The photino birds — and their unknowable dark matter cousins, perhaps as different from the birds as were the Qax from humanity — slid through the black waters like fish, blind and hidden.
But the small, shining fraction of baryonic matter seemed vital to the dark matter creatures. It was a catalyst for the chains of events which sustained their species.
For a start, dark matter could not form stars. And the birds seemed to need the gravity wells of baryonic stars.
When a clump of baryonic gas collapsed under gravity, electromagnetic radiation carried away much of the heat produced — it was as if the radiation cooled the gas cloud. The residual heat left in the cloud eventually balanced the gravitational attraction, and equilibrium was found: a star formed.
But dark matter could not produce electromagnetic radiation. And without the cooling effect of the radiation, a dark matter cloud, collapsing under gravity, trapped much more of its heat of contraction. As a result, much larger clouds — larger than galaxies — were the equilibrium form for dark matter.
So the early Universe had been populated by immense, cold, bland clouds of dark matter: it had been a cosmos almost without structure.
Then the baryonic matter had gathered, and the stars began to implode — to shine. Lieserl imagined the first stars sparking to life across the cosmos, tiny pinprick gravity wells in the smooth oceans of dark matter.
The photino birds lived off a trickle of proton-photino interactions, which fed them with a slow, steady drip of energy. And to get a sufficient flow of energy the birds needed dense matter — densities which could not have formed without baryonic structures.

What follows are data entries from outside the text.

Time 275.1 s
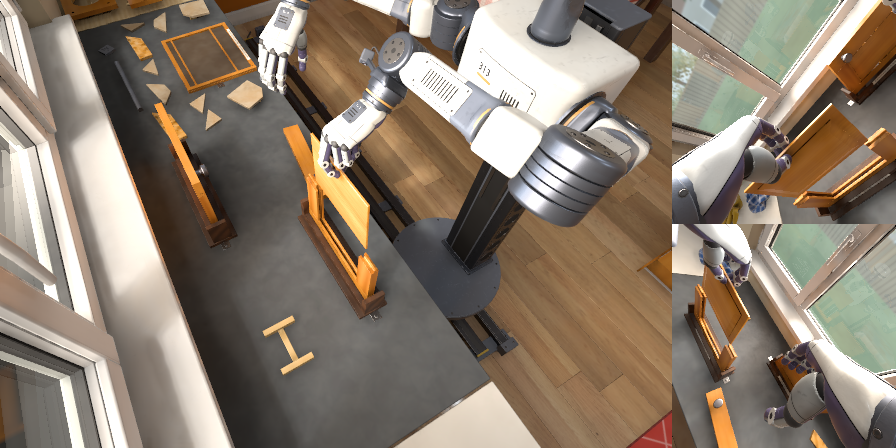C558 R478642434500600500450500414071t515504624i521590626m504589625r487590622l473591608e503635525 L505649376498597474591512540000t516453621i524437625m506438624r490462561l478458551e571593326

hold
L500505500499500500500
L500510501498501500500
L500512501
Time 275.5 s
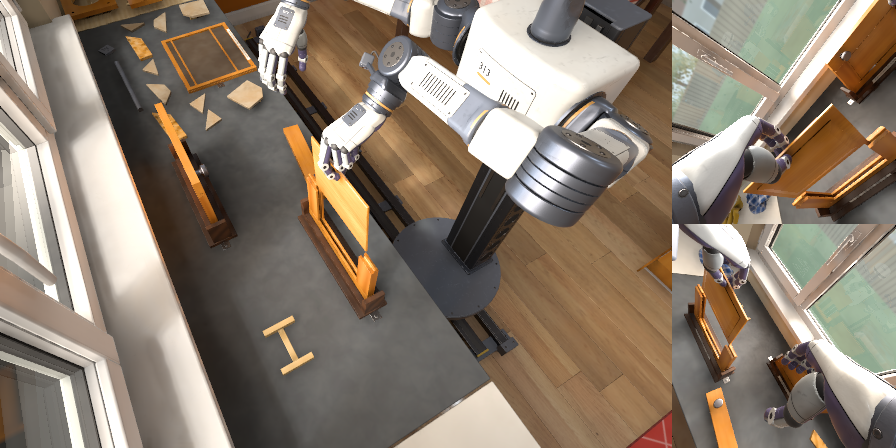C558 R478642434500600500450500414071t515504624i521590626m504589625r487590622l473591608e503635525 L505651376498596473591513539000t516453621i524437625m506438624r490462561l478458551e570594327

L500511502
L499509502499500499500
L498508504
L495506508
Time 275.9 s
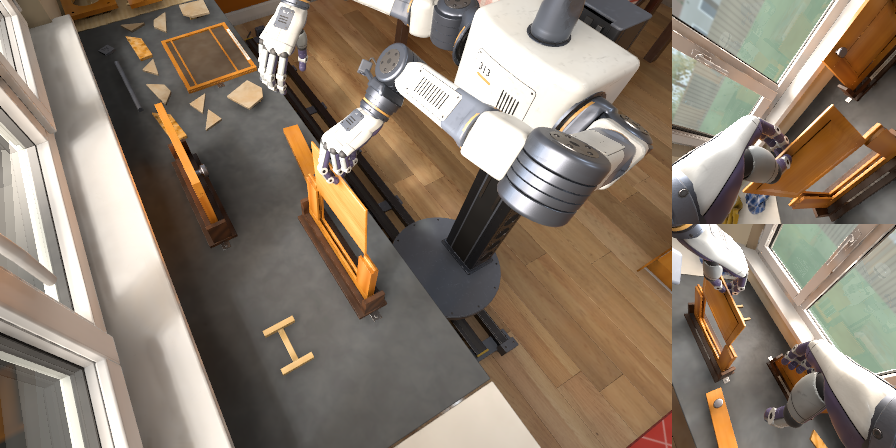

And the birds’ dependence on baryonic matter extended further. She knew that the birds needed templates of baryonic material even to reproduce.
So baryonic-matter stars had given the photino birds their very being, and now fed them and enabled them to reproduce.
Lieserl brooded. A fine hypothesis. But why, then, should the birds be so eager to kill off their mother-stars?
Once more the chatter of the humans from the Northern passed through her sensorium, barely registering. They were asking her more questions — requesting more detailed forecasts of the likely future evolution of the suffering Sun.
She sailed moodily around the core, thinking about stars and the photino birds.
And her mind made connections it had failed to complete before in millions of years.
At last, she saw it: the full, bleak picture.
And, suddenly, it seemed urgent — terribly urgent — to answer the humans’ questions about the future.
She hurried to the base of her convection cells.
The shower’s needle-sharp jets of water sprayed over Louise’s skin. She floated there at the center of the shower cubicle, listening to the shrill gurgle of the water as it was pumped out of the booth. She lifted her arms up and let the water play over her belly and chest; it was hot enough, the pressure sufficiently high, to make her battered old skin tingle, as if it were being worked over by a thousand tiny masseurs.
She hated being in zero-gee. She always had, and she hated it still; she even loathed having to have a pump to suck the water out of her shower for her. She’d insisted on having this shower installed, curtained off in one corner of the life-lounge, as her one concession to luxury — no, damn it, she thought, this is no luxury; the shower is my concession to what’s left of my humanity.
A hot shower was one of the few sensual experiences that had remained vivid, as she’d got so absurdly old. High-pressure, steaming water could still cut through the patina of age which deadened her skin.